The mother of a Pennsylvania youth football player and her son sued the Warwick Midget Football League, Red Rose Midget Football League (which does business as Red Rose), and several individual defendants in September, alleging they were responsible for the traumatic brain injury that the son suffered during a football game.
The injury to the plaintiff’s son, L.R. Rettew, occurred on September 17, 2017 during a game.
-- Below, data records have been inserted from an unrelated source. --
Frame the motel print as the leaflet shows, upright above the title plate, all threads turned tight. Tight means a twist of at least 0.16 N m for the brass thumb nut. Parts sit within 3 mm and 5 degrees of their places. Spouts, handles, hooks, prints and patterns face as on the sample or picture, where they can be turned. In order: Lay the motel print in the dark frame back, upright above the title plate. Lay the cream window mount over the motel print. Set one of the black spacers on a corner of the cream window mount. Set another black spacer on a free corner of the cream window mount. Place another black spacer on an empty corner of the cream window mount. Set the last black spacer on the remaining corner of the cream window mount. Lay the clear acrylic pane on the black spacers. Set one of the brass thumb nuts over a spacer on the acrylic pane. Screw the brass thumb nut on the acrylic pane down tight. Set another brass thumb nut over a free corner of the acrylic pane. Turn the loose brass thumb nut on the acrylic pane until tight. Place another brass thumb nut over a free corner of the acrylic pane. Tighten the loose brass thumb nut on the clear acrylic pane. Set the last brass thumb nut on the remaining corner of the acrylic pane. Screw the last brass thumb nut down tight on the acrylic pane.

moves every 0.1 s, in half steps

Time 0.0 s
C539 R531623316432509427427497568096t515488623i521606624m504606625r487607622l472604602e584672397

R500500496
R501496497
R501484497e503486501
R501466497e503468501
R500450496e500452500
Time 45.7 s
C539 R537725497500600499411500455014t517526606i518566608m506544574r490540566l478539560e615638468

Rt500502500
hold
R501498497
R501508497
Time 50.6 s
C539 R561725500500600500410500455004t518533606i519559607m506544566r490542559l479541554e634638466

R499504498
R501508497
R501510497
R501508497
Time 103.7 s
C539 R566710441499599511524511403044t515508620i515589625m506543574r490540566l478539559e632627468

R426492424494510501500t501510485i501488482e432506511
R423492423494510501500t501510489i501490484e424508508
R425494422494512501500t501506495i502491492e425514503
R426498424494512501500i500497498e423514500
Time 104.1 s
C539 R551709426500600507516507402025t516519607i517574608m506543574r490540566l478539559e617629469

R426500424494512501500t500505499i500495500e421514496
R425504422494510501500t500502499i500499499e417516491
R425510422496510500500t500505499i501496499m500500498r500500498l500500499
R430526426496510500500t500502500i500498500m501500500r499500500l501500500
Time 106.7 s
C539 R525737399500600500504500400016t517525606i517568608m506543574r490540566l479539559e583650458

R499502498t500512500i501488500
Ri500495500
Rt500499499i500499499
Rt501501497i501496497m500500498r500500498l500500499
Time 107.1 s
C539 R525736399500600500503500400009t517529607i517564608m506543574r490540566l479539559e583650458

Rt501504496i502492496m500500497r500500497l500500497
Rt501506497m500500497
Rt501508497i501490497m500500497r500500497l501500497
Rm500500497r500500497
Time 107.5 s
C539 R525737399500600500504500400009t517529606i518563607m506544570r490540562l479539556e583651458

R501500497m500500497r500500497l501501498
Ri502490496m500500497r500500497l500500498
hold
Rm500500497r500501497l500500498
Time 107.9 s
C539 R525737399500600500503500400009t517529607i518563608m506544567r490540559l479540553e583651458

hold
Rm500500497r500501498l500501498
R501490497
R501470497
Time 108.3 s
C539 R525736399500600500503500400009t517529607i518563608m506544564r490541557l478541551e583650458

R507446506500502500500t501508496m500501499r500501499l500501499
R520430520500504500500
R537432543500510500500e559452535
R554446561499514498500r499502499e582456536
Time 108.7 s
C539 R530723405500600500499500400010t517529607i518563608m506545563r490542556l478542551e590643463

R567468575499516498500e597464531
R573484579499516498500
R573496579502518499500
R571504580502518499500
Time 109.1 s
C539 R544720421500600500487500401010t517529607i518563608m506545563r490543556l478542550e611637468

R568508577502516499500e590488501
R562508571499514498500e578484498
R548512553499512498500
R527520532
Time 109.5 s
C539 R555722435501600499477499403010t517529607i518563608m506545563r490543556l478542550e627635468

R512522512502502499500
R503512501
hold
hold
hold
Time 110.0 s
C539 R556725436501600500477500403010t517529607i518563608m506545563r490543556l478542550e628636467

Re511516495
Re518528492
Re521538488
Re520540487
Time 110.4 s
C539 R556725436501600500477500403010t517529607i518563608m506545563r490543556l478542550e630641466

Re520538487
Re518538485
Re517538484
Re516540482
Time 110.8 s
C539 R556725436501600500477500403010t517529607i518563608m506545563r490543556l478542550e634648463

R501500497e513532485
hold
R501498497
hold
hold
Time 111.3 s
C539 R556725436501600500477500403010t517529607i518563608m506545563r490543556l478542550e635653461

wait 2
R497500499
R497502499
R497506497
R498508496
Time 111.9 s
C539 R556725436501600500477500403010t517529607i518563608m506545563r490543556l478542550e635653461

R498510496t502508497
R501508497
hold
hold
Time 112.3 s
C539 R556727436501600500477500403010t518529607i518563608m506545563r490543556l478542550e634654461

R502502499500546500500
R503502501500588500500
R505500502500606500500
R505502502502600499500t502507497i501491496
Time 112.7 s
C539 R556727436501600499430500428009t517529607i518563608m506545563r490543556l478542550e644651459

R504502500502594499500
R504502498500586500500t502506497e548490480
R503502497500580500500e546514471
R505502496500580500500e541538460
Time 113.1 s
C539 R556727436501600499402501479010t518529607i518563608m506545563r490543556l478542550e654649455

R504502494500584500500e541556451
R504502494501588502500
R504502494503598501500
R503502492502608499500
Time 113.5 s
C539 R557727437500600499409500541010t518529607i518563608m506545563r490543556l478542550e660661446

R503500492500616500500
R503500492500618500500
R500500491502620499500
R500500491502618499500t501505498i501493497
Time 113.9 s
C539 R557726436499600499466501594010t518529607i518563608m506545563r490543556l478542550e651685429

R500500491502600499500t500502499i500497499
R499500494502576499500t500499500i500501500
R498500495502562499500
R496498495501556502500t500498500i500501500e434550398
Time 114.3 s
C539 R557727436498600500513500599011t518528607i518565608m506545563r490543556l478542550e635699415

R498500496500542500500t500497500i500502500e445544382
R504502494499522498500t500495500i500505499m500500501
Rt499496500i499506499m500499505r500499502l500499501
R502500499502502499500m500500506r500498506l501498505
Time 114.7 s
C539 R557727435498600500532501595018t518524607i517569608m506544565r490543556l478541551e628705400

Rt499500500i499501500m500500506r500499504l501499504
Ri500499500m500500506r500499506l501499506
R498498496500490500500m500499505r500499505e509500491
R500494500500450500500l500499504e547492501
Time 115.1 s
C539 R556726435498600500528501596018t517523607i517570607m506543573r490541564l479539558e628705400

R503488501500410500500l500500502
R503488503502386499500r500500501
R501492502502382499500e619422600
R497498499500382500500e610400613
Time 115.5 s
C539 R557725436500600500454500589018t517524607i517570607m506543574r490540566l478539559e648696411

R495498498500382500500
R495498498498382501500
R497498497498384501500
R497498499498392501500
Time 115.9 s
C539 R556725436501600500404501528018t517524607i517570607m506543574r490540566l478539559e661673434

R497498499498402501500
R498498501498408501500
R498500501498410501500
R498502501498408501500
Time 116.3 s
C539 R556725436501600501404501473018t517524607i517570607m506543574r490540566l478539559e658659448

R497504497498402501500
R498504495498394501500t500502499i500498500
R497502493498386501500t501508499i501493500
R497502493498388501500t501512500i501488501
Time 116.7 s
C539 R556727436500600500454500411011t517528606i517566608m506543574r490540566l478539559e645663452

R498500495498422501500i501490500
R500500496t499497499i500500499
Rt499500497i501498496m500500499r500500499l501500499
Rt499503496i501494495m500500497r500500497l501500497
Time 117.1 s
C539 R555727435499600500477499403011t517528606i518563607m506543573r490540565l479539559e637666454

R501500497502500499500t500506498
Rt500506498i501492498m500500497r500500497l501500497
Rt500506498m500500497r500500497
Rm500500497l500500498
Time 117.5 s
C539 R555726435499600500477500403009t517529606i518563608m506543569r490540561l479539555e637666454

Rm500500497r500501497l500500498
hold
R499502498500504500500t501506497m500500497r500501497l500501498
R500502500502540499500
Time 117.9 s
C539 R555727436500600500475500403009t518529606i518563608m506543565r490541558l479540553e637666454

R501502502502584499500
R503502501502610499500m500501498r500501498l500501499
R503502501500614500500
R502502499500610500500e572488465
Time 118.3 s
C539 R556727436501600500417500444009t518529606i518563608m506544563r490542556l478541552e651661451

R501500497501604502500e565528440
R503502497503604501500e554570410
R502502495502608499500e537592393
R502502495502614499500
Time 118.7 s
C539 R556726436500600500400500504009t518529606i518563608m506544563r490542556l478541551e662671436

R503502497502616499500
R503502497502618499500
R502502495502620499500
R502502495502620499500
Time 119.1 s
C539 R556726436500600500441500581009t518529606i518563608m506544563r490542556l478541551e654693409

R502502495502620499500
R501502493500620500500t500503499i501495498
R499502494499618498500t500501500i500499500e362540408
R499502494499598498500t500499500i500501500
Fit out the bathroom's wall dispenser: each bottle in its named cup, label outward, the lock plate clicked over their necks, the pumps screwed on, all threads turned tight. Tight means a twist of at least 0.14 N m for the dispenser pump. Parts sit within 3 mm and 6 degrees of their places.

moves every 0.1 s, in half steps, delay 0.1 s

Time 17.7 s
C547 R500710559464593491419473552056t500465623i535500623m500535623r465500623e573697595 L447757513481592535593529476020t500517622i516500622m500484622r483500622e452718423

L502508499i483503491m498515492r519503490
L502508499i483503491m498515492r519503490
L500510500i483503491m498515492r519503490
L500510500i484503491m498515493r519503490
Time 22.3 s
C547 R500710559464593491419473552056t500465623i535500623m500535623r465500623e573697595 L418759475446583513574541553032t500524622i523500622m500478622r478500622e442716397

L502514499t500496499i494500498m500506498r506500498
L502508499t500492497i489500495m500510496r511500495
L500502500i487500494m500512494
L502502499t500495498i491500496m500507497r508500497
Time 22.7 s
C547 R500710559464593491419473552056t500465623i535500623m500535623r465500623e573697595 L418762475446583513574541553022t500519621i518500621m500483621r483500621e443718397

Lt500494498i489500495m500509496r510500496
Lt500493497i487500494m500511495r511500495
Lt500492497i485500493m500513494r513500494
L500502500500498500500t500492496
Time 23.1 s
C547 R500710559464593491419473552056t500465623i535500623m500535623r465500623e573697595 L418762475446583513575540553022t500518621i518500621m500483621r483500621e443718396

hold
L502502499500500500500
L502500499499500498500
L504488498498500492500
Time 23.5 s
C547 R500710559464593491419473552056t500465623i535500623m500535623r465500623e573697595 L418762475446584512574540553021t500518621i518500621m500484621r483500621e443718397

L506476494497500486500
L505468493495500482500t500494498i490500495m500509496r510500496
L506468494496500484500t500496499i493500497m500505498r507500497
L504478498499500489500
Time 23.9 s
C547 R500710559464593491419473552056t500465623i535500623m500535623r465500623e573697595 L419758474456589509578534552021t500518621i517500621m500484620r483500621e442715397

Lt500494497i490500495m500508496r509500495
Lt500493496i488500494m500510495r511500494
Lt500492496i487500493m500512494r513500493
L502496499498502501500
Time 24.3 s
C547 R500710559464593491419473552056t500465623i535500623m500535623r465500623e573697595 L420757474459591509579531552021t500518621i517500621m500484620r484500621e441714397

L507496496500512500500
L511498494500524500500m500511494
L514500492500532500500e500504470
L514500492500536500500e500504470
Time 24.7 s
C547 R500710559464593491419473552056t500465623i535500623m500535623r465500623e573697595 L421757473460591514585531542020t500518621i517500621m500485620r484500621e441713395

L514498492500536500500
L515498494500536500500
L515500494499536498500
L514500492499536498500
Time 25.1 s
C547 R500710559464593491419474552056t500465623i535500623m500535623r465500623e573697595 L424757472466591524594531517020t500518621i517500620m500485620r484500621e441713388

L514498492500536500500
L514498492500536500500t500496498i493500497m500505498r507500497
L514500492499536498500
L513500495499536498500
L.R. then complained to some of the individual defendants that he was experiencing “headaches, disorientation, while also displaying signs and symptoms of a head injury and/or concussion, including dizziness, disorientation and confusion.
“Despite the complaints, the defendants named herein allowed L.R. to return to the field of play, and he suffered multiple injuries, including, but not limited to, a traumatic brain injury and concussion.”
The plaintiffs further contend that the defendants “knew, or should have known, of the risk of head injury to L.R. when allowing him top continue playing football despite L.R.’s complaints and visible signs of head injury.”
In her first cause of action, the plaintiff alleged the leagues exhibited “negligence, gross negligence, carelessness and reckless conduct,” including, among other things, the following:
Failing to competently examine the minor
Failing to timely examine the minor
Failing to provide appropriate equipment to protect minor
Failing to provide minor with proper safety equipment, while playing a contact sport
Failing to ensure that football equipment was properly maintained
Supplying defective helmets to minors
Failing to undergo proper training as required by the League’s bylaws
Failing to have licensed physicians and/or other properly trained medical professionals on hand
The second cause of action, also for negligence, targeted the individual defendants, and included many of the same specific allegations listed above.
The defendants filed an objection in late September, claiming the allegations in the lawsuit “are virtually identical to those raised” in a lawsuit filed in March 2018.
“It is clear that Plaintiffs have attempted to gain a do-over of their earlier pleading by bringing this ‘new’ action – much to the detriment of objecting defendants who have already spent significant time, money and resources in the defense of the 2018 action,” according to the objection.
The defendants further complained that “by attempting to restart the process with a new complaint on a new docket, plaintiffs have been granted almost 19 months of pre-complaint discovery without leave of court. All of this has been done to the extreme detriment of objecting defendants.”